The problem is, even though I finished the book a couple of days ago, I'm still undecided as to how I feel about it. If you've ever tried to get a book published, you know how agents and editors sometimes give you that deadly phrase, "I liked it, but I didn't love it"? I think that's how I feel about Auralia's Colors. I really wanted to love it wholeheartedly, but it didn't quite happen for me. The omniscient narration and the constantly shifting focus of the story kept me from being able to latch onto any of the characters and really come to know or love them the way I'd hoped. The beautiful language sometimes served to obscure what was going on rather than to illuminate it (which is also a problem I've sometimes had with McKillip), and the emphasis on external narration rather than action, dialogue or internal monologue made it difficult for me to connect emotionally to the characters. There's one scene where Auralia experiences a shattering realization about her destiny, a pivotal point in the book, where I truly did feel connected to her and involved in her inner life for the first time... but soon that feeling was gone again as the narrative went elsewhere.

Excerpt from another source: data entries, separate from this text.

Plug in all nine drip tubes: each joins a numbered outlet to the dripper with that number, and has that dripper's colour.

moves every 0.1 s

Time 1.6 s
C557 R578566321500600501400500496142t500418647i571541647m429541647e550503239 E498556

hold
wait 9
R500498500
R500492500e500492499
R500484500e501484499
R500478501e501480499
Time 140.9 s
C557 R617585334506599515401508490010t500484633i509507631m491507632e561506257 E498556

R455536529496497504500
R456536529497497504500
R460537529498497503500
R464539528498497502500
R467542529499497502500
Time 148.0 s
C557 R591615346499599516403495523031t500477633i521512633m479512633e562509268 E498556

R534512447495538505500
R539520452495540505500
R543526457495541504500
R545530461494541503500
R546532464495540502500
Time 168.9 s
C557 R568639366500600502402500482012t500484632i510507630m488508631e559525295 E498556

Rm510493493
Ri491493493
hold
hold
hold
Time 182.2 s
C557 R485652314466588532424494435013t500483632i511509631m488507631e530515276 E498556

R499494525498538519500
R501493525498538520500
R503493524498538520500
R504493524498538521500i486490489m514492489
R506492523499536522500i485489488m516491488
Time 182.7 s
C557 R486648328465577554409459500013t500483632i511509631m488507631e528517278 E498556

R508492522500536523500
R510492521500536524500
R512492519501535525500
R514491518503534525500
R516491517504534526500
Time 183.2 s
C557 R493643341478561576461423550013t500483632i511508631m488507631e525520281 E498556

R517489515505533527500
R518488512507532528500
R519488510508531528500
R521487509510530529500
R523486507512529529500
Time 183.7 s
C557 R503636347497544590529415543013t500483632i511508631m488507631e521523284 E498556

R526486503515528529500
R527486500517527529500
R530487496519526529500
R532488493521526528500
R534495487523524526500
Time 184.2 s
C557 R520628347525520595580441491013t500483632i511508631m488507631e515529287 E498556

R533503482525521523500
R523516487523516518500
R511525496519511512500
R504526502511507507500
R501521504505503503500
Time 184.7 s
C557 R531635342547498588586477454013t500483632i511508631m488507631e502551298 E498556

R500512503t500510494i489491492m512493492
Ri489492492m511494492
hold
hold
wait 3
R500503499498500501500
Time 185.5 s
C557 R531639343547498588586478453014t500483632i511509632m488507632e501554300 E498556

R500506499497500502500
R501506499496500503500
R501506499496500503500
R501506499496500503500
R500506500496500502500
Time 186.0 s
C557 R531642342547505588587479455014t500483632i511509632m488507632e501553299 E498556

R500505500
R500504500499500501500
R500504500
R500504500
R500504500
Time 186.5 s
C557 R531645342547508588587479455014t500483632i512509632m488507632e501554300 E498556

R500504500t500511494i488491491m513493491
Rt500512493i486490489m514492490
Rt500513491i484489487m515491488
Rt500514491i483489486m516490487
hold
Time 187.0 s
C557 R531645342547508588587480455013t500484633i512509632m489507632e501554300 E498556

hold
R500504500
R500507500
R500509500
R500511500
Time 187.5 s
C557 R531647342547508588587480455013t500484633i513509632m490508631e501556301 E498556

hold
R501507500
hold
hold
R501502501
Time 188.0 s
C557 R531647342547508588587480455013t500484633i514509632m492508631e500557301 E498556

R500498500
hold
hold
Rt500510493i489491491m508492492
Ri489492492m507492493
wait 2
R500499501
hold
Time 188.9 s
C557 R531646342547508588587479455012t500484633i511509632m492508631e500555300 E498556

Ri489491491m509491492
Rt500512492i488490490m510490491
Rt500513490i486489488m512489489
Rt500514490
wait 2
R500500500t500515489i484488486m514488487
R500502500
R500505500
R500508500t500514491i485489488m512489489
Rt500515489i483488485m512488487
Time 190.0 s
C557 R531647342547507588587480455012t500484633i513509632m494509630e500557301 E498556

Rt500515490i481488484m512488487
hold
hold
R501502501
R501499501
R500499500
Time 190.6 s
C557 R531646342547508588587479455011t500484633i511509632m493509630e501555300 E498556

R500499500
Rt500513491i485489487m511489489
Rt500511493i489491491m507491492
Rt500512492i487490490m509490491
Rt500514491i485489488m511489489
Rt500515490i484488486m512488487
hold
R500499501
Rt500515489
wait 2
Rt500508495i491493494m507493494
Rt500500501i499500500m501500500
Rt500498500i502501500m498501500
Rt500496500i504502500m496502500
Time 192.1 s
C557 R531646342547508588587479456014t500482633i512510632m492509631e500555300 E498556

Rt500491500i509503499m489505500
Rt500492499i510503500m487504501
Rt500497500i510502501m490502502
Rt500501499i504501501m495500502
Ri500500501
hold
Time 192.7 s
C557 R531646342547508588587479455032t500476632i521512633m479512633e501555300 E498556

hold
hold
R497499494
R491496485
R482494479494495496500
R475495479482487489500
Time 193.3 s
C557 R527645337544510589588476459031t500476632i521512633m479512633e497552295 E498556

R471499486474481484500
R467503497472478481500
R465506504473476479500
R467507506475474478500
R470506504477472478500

On the other hand, though the story was anything but predictable or straightforward, the various seemingly unconnected threads of the narrative did weave themselves together neatly (but not too neatly) at the end. There were a couple of characters (specifically Cal-raven and the ale boy) that I did want to know more about, and find what would happen to them. There were some moments of breathtaking beauty, and a longing for goodness (true, potent goodness, not some saccharine substitute) that reminded me of the writings of George MacDonald. And I am curious to know how the next two "strands" of the trilogy will tie the whole narrative together. So I am not sure that if I come across Cyndere's Midnight, I won't pick it up after all, and give Jeffrey Overstreet a second chance to fully win me over. Especially as it promises to be a bit of a "Beauty and the Beast" tale, and I'm a big sucker for those...

Oh, and one last thing in the books' favor: the covers are utterly gorgeous. And they're trade paperbacks, so not that expensive if you feel like giving them a try.